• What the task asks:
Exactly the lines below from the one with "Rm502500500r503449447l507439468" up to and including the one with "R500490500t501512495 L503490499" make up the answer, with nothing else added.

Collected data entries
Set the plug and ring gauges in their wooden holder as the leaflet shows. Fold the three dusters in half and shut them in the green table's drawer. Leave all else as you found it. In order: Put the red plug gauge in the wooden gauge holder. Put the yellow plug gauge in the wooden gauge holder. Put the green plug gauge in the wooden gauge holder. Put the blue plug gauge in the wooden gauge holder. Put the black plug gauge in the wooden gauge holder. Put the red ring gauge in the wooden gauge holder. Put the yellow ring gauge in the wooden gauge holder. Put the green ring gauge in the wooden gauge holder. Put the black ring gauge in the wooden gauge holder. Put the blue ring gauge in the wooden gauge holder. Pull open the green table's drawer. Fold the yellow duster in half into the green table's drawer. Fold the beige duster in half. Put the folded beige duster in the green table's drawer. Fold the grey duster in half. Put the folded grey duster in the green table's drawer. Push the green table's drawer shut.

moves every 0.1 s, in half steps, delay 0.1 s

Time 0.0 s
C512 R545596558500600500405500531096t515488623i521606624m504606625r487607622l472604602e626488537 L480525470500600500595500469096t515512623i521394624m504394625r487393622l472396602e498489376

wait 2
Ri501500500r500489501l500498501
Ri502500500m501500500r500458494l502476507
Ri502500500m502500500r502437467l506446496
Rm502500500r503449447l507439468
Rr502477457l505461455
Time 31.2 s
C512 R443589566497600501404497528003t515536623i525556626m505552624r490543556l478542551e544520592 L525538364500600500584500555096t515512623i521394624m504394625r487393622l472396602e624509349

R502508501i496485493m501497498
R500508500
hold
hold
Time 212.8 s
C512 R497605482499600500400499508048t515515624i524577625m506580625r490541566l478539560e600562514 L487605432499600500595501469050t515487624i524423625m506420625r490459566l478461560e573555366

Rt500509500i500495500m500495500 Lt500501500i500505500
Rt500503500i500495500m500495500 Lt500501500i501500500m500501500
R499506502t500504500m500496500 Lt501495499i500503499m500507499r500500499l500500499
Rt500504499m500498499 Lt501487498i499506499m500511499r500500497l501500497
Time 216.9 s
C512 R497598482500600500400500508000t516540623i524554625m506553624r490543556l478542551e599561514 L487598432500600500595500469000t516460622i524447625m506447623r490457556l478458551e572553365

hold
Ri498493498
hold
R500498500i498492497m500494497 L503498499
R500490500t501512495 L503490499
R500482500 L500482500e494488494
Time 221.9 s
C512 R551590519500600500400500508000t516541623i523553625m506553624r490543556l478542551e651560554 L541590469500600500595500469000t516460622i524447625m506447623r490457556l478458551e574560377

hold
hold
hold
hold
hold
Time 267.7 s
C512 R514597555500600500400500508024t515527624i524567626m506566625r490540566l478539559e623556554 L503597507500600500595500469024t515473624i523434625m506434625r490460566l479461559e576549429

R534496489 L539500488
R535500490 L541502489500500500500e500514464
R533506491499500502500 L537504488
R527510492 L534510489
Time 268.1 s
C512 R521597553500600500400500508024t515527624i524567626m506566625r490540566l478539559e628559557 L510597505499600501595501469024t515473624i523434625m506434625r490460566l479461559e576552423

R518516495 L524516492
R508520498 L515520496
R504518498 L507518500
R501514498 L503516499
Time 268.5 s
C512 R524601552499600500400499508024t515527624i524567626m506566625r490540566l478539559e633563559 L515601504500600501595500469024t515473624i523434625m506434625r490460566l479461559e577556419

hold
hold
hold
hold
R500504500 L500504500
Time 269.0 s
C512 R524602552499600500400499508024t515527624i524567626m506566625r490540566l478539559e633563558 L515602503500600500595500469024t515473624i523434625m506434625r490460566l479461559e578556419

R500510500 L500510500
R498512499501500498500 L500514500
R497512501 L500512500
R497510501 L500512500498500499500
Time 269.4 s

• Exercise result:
Rm502500500r503449447l507439468
Rr502477457l505461455
Time 31.2 s
C512 R443589566497600501404497528003t515536623i525556626m505552624r490543556l478542551e544520592 L525538364500600500584500555096t515512623i521394624m504394625r487393622l472396602e624509349

R502508501i496485493m501497498
R500508500
hold
hold
Time 212.8 s
C512 R497605482499600500400499508048t515515624i524577625m506580625r490541566l478539560e600562514 L487605432499600500595501469050t515487624i524423625m506420625r490459566l478461560e573555366

Rt500509500i500495500m500495500 Lt500501500i500505500
Rt500503500i500495500m500495500 Lt500501500i501500500m500501500
R499506502t500504500m500496500 Lt501495499i500503499m500507499r500500499l500500499
Rt500504499m500498499 Lt501487498i499506499m500511499r500500497l501500497
Time 216.9 s
C512 R497598482500600500400500508000t516540623i524554625m506553624r490543556l478542551e599561514 L487598432500600500595500469000t516460622i524447625m506447623r490457556l478458551e572553365

hold
Ri498493498
hold
R500498500i498492497m500494497 L503498499
R500490500t501512495 L503490499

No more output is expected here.